Der Bundesminister des Innern begründet die Vorlage 49 und wendet sich eingangs dagegen, daß in Vereinbarungen mit dem Bundesrat die Dreiwochen-Frist des Artikels 76 Abs. 2 GG weitgehend verlängert werde. Im gegebenen Falle sei z.B. die Weiterleitung des Gesetzentwurfs nur noch am heutigen Tage möglich und dann im ganzen Dezember nicht mehr. Der Vizekanzler stellt seine Bedenken gegen den nach seiner Auffassung etwas zu weitgehenden Gesetzentwurf im Interesse der Beschleunigung der Sache zurück. Der Bundesminister für Verteidigung berichtet über eine Auseinandersetzung mit [der] NATO über das Recht der Bundesrepublik, Panzerbrigaden aufzustellen 50. In der Kabinettsvorlage des Bundesministers des Innern (Anlagen C und D) sollten daher die Worte „eine Panzerbrigade" weggelassen werden 51. Auf Vorschlag des Bundesministers des Innern beschließt das Kabinett, die Worte durch den Ausdruck „Panzereinheiten" zu ersetzen. Auf Vorschlag des Bundesministers der Finanzen beschließt das Kabinett außerdem, die Anlage der Kabinettsvorlage mit den Amtsbezeichnungen und Dienstgradbezeichnungen zu bezeichnen als „Anlage zu § 2 Abs. 1 des Entwurfs eines Zweiten Gesetzes über den Bundesgrenzschutz". Nach kurzer Debatte verzichtet der Bundesminister für Wohnungsbau auf Vorschlag des Vizekanzlers darauf, in die Begründung des Gesetzes eine Wendung aufzunehmen, durch die gesagt werden soll, daß die Sicherung der Zonengrenze durch den Bundesgrenzschutz weiterhin gewährleistet werde.
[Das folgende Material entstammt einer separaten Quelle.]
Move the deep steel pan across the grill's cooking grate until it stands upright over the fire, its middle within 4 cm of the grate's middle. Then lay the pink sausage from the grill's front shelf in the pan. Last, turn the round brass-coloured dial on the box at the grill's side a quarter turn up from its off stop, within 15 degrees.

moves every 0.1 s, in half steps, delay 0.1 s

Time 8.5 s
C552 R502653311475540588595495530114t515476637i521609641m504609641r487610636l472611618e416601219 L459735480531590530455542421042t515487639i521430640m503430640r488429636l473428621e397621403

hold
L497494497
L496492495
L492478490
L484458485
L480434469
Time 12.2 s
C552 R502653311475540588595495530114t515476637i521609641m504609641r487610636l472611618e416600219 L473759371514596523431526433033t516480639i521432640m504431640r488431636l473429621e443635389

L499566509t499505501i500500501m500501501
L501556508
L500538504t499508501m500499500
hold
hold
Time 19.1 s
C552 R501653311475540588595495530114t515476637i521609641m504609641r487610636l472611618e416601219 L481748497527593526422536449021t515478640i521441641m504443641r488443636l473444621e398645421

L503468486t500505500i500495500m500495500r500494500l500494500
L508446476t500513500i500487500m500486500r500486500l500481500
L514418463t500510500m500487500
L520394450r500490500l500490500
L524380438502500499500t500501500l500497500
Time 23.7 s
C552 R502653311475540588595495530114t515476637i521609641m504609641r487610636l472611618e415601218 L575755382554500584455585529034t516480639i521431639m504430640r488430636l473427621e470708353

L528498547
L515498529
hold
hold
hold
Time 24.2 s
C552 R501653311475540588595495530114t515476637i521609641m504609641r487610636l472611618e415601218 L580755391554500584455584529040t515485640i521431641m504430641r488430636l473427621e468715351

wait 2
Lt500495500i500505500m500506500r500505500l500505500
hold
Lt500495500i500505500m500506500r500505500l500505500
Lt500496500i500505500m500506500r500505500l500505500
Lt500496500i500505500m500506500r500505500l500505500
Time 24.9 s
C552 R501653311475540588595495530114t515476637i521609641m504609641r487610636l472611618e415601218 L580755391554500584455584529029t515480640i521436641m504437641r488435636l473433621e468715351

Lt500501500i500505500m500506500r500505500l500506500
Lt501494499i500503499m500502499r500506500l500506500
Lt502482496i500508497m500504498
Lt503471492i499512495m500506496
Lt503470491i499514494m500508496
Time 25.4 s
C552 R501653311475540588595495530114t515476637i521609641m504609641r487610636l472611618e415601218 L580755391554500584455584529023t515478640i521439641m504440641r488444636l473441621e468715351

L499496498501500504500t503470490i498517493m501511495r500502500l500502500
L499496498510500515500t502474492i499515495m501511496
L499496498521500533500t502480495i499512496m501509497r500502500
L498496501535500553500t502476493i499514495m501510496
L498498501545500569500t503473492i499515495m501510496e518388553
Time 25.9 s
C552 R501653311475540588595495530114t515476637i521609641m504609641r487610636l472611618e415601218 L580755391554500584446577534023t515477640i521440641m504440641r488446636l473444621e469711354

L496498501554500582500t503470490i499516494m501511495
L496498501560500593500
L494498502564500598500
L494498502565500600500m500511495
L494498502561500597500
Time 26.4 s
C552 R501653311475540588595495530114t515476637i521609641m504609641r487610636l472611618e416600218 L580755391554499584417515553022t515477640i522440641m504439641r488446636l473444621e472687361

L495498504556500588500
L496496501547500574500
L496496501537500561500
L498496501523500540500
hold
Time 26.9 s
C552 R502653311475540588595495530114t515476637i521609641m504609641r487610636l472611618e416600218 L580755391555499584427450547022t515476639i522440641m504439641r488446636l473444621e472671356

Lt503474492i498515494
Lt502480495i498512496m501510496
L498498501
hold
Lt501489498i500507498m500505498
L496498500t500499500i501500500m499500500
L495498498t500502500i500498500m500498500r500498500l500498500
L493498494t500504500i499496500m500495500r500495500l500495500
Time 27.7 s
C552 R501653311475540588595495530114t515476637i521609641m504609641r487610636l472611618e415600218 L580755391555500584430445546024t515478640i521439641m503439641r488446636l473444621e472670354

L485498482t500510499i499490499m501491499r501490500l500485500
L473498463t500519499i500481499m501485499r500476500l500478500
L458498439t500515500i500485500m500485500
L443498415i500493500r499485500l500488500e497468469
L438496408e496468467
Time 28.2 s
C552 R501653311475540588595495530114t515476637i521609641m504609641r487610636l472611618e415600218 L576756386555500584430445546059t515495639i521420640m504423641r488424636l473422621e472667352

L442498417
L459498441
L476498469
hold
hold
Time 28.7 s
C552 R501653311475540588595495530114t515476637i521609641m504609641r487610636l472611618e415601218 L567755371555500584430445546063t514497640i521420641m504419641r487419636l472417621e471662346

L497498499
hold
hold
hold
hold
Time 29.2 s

Der Vizekanzler ist der Meinung, daß man Angriffsflächen für die Diskussion des Gesetzes nach Möglichkeit nicht schaffen solle. Über das sachliche Anliegen ist sich das Kabinett einig. Einer Anregung des Bundesministers für Atomfragen, den § 4 des Gesetzentwurfes 52 evtl. zu streichen, folgt das Kabinett nicht. Der Bundesminister für Atomfragen weist sodann darauf hin, daß viele Dienstgrade im Bundesgrenzschutz niedriger eingestuft seien als früher in der Wehrmacht, während in den Streitkräften die Übernahme neuer Bewerber grundsätzlich in dem alten Dienstgrad der Wehrmacht beabsichtigt sei. Der Bundesminister für Verteidigung versichert, daß alle gleich behandelt werden würden, gleichgültig, ob sie jetzt aus dem Zivilleben oder aus dem Bundesgrenzschutz kämen. Das Kabinett stimmt der Vorlage, modifiziert durch die beiden oben angeführten Änderungen, zu 53.

49

Vgl. Sondersitzung am 11. Nov. 1955 TOP A (Genfer Konferenz). - Vorlage und Beschlußvorschlag des BMI vom 28. Nov. 1955 in B 136/1928. - Das Gesetz sollte die Einbeziehung des BGS beim Aufbau der Streitkräfte der Bundesrepublik regeln.

50

Nicht ermittelt.

51

Nach Inkrafttreten des Gesetzes sollten aus BGS-Verbänden drei Divisionen und eine Panzerbrigade aufgestellt werden.

52

Gemäß § 4 des Entwurfs sollte das Gesetz über den BGS vom 16. März 1951 (BGBl. 1951 I 201) unberührt bleiben.

53

BR-Drs. 392/55. - Gesetz vom 30. Mai 1956 (BGBl. 1956 I 436). - Fortgang 113. Sitzung am 18. Jan. 1956 TOP D.